If l was in Adelaide I'd be there. See how Nicks operates under less pressure. He's too conservative for mine

2024-02-22T22:08:04+00:00

Pumping Dougie

Roar Guru


It’s not the AFL’s fault. Some blokes have very fragile heads. Angus Brayshaw and Paddy McCartin are the two clearest examples of blokes who could be concussed by a feather. Brayshaw should have quit footy 7 or 8 years ago when it was clear his brain was significantly more vulnerable than most others to contact. Responsibility lies with himself for persisting.
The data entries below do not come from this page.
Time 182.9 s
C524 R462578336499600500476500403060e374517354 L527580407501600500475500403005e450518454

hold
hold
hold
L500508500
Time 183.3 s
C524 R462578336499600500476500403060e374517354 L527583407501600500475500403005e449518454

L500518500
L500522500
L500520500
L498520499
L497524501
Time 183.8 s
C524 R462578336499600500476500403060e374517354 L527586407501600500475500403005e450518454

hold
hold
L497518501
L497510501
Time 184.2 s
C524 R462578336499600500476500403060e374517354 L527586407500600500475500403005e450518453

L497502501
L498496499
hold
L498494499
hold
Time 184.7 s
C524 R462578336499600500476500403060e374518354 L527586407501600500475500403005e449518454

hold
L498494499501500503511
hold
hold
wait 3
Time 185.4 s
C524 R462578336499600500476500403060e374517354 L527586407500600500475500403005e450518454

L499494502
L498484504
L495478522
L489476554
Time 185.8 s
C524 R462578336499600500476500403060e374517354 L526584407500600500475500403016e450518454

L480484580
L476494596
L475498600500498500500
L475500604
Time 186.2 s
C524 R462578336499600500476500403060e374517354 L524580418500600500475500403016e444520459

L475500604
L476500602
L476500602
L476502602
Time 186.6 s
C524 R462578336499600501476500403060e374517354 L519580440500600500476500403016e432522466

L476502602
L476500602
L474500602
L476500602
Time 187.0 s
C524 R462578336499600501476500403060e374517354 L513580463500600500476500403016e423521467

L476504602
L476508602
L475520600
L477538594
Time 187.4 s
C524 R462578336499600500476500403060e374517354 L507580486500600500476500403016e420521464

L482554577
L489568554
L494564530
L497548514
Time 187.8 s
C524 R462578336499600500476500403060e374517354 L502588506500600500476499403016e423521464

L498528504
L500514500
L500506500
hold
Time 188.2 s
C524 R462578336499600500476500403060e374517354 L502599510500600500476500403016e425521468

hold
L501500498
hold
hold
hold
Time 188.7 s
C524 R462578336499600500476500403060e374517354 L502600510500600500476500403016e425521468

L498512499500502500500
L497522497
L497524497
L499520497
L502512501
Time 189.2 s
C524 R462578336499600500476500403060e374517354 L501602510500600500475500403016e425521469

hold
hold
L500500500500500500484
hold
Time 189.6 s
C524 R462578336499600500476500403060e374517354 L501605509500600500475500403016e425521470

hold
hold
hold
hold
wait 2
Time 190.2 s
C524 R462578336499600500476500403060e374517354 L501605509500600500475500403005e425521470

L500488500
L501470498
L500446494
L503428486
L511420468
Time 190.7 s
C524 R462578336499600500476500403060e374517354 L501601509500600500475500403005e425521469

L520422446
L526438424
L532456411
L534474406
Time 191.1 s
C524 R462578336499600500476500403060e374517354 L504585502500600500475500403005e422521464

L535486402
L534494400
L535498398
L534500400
Good on him and good luck to him – I can understand why he (and Paddy McCartin) wanted to persevere, but it was clear to spectators that they should prioritise their long-term health and give the game away. … And Maynard has nothing to answer for.

2024-02-22T22:06:57+00:00

Charlie Keegan

Roar Guru


The MRO who’s a former Collingwood player and has two first names, really they should have fired him because of that

2024-02-22T22:05:46+00:00

Charlie Keegan

Roar Guru


The afl needs to stop defending the good blokes of the afl, and start assuming guilt at critical junctures. Maynard needed to be suspended if only because he completely disregarded his duty of care to other players and now he has forced a player into retirement.